Remarks from the Recipient
Nambiar, who accepted the award before a full room in the Hargrove Pavilion Grand Hall, thanked her faculty advisor, her documentary subjects, and her crew. She dedicated the prize to her grandmother, Kamala Nambiar, who passed away in February 2024 during the film’s post-production.
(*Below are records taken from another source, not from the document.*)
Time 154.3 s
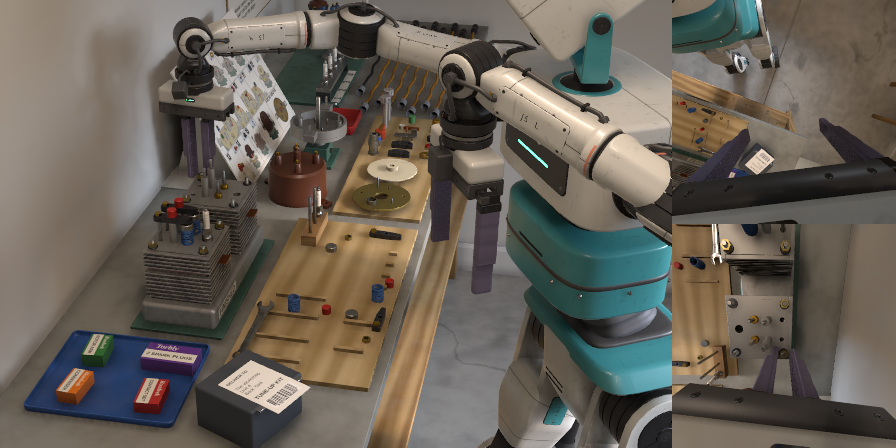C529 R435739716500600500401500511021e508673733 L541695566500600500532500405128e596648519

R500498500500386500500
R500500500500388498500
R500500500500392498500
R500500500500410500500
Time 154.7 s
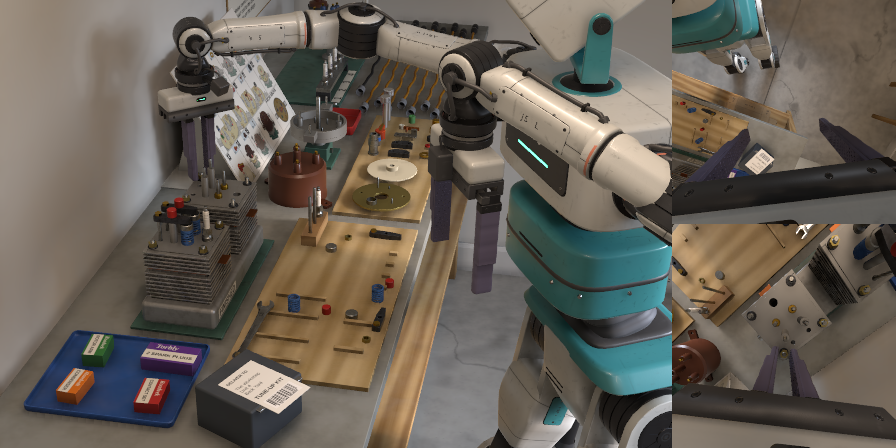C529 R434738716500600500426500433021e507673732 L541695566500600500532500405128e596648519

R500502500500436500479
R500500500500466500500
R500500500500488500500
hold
— Priya Nambiar, remarks at Spring Showcase closing reception, May 11, 2024
About the Hargrove Prize and Endowment
The Hargrove Family Endowment was established in 1989 with an initial gift from Eleanor Hargrove (née Whitmore, BFA ’61, Vocal Performance) and Robert Hargrove (BFA ’61, Theatre Arts), both of Stowe, Vermont. Eleanor Hargrove, who served on ACAPA’s Board of Trustees from 1978 to 2002, passed away in 2017; Robert Hargrove in 2021. The endowment was established, in the words of the founding gift letter, “to ensure that the most adventurous and honest student work at ACAPA receives the recognition it deserves, regardless of department or discipline.”
The Hargrove Prize has been awarded annually since 1990. The prize amount was set at $500 from 1990 to 2009 and was increased to $750 beginning in 2010 through additional contributions to the endowment. The endowment is administered by ACAPA’s Office of Institutional Advancement. Nominations for the prize are submitted by departmental faculty each spring, with a college-wide jury convening in late April to review submitted works and select the recipient.
Previous Hargrove Prize recipients include 2023 winner Julian Ferreira-Moss (Theatre Arts, for his direction of Scenes from a Smaller Country), 2022 winner Dara Hennessey (Music Composition), and 2021 winner Yuki Tanaka-Brown (Visual Arts). A full list of past recipients is maintained by the Office of Academic Affairs.